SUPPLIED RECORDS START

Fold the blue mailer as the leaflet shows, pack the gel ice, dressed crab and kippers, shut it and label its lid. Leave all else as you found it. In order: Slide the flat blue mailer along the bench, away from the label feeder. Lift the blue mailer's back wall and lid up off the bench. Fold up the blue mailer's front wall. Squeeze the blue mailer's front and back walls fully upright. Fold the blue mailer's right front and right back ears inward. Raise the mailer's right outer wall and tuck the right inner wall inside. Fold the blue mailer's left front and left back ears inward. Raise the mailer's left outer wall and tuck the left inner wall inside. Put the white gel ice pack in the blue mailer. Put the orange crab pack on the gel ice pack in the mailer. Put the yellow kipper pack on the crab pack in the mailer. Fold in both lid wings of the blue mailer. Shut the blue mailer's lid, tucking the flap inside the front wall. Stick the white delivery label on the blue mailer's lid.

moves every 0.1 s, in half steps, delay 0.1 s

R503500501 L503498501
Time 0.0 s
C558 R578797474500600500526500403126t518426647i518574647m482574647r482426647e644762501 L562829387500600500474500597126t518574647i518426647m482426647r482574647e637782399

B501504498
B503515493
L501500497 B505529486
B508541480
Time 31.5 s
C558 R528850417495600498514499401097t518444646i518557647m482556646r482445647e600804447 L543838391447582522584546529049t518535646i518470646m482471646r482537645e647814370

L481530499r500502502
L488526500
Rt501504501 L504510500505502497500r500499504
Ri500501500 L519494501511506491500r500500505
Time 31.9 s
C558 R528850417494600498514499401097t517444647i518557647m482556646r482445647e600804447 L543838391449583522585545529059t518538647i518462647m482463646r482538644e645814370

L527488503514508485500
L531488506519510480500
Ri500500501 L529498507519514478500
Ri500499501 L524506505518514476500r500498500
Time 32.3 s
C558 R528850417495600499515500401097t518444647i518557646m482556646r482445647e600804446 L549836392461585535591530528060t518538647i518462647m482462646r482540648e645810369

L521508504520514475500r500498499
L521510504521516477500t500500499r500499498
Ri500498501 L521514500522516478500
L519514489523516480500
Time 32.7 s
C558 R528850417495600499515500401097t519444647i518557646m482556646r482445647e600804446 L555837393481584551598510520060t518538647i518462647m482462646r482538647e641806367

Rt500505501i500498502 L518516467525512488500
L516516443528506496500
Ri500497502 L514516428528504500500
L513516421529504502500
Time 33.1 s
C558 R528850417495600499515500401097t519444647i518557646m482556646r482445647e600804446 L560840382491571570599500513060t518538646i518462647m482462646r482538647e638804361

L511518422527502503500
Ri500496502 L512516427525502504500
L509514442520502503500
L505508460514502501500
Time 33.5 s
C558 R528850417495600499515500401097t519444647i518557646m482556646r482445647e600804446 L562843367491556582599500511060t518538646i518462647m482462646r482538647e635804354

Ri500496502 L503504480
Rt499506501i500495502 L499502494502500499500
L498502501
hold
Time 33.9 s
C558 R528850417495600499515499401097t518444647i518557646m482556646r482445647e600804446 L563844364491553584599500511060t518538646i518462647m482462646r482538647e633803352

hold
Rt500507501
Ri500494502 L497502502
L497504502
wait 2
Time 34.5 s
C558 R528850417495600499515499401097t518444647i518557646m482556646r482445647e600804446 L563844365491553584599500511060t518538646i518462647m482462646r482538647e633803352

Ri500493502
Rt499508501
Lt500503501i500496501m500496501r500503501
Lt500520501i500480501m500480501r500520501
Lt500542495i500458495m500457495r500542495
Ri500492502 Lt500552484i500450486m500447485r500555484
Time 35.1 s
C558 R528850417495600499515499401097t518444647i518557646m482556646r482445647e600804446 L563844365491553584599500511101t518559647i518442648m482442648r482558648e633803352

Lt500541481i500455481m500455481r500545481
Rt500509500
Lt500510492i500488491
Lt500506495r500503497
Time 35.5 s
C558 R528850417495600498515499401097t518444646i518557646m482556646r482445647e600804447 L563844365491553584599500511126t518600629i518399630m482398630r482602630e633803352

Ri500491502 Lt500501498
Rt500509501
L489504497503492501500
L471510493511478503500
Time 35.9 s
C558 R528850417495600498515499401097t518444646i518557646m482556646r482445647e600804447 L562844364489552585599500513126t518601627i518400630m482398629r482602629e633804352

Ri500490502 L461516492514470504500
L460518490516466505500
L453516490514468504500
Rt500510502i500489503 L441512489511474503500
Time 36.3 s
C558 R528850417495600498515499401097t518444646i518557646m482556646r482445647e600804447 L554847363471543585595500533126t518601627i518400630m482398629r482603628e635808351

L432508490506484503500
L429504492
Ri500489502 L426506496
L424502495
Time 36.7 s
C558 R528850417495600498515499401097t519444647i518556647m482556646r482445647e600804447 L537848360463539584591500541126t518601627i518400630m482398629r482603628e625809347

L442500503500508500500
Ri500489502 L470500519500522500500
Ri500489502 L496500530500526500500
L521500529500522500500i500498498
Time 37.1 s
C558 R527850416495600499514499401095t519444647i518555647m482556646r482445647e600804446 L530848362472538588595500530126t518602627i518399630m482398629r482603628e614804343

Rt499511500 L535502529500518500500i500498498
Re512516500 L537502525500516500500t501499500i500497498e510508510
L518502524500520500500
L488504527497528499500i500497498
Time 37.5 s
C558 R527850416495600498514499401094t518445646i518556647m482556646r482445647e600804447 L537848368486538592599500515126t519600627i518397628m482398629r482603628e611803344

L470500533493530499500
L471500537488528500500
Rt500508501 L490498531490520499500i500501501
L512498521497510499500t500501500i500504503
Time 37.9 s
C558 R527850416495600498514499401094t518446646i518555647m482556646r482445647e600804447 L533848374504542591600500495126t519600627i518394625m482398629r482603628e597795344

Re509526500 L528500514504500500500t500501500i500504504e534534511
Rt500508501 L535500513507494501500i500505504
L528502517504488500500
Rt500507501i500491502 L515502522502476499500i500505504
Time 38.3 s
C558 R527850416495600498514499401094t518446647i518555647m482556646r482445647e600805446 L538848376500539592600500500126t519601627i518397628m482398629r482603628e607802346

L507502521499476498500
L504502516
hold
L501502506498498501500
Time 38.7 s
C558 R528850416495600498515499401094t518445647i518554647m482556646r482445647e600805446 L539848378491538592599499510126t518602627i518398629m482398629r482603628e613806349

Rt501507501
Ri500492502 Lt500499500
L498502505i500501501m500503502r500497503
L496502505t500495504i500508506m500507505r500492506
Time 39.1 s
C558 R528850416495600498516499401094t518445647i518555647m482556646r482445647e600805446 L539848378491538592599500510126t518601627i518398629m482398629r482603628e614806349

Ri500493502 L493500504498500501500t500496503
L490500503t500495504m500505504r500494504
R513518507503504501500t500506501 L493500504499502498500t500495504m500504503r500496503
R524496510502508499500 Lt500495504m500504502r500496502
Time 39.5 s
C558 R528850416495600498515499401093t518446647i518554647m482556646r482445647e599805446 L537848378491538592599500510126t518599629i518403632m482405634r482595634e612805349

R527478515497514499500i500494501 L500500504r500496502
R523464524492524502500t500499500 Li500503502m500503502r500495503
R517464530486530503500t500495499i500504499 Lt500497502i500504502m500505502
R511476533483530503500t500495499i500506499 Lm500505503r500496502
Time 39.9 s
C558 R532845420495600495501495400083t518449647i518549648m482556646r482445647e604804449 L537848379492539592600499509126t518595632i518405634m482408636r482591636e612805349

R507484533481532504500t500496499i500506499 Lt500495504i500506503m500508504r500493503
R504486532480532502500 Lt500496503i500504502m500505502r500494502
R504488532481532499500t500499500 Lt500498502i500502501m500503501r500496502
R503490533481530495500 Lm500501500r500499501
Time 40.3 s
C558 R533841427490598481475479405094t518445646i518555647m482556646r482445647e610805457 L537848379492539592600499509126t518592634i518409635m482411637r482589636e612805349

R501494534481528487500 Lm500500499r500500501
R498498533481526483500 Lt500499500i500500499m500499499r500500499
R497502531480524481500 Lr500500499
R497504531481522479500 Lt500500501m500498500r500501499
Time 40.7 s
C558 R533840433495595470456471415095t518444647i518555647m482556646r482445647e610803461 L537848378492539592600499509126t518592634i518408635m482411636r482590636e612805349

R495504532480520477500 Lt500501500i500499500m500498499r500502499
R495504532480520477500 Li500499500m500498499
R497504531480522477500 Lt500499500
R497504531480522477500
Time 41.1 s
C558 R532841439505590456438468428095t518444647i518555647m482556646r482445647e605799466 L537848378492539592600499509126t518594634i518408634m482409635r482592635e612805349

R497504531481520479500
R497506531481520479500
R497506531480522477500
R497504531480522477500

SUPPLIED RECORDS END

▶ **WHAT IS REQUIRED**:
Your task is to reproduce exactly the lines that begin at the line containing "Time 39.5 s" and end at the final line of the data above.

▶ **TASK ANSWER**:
Time 39.5 s
C558 R528850416495600498515499401093t518446647i518554647m482556646r482445647e599805446 L537848378491538592599500510126t518599629i518403632m482405634r482595634e612805349

R527478515497514499500i500494501 L500500504r500496502
R523464524492524502500t500499500 Li500503502m500503502r500495503
R517464530486530503500t500495499i500504499 Lt500497502i500504502m500505502
R511476533483530503500t500495499i500506499 Lm500505503r500496502
Time 39.9 s
C558 R532845420495600495501495400083t518449647i518549648m482556646r482445647e604804449 L537848379492539592600499509126t518595632i518405634m482408636r482591636e612805349

R507484533481532504500t500496499i500506499 Lt500495504i500506503m500508504r500493503
R504486532480532502500 Lt500496503i500504502m500505502r500494502
R504488532481532499500t500499500 Lt500498502i500502501m500503501r500496502
R503490533481530495500 Lm500501500r500499501
Time 40.3 s
C558 R533841427490598481475479405094t518445646i518555647m482556646r482445647e610805457 L537848379492539592600499509126t518592634i518409635m482411637r482589636e612805349

R501494534481528487500 Lm500500499r500500501
R498498533481526483500 Lt500499500i500500499m500499499r500500499
R497502531480524481500 Lr500500499
R497504531481522479500 Lt500500501m500498500r500501499
Time 40.7 s
C558 R533840433495595470456471415095t518444647i518555647m482556646r482445647e610803461 L537848378492539592600499509126t518592634i518408635m482411636r482590636e612805349

R495504532480520477500 Lt500501500i500499500m500498499r500502499
R495504532480520477500 Li500499500m500498499
R497504531480522477500 Lt500499500
R497504531480522477500
Time 41.1 s
C558 R532841439505590456438468428095t518444647i518555647m482556646r482445647e605799466 L537848378492539592600499509126t518594634i518408634m482409635r482592635e612805349

R497504531481520479500
R497506531481520479500
R497506531480522477500
R497504531480522477500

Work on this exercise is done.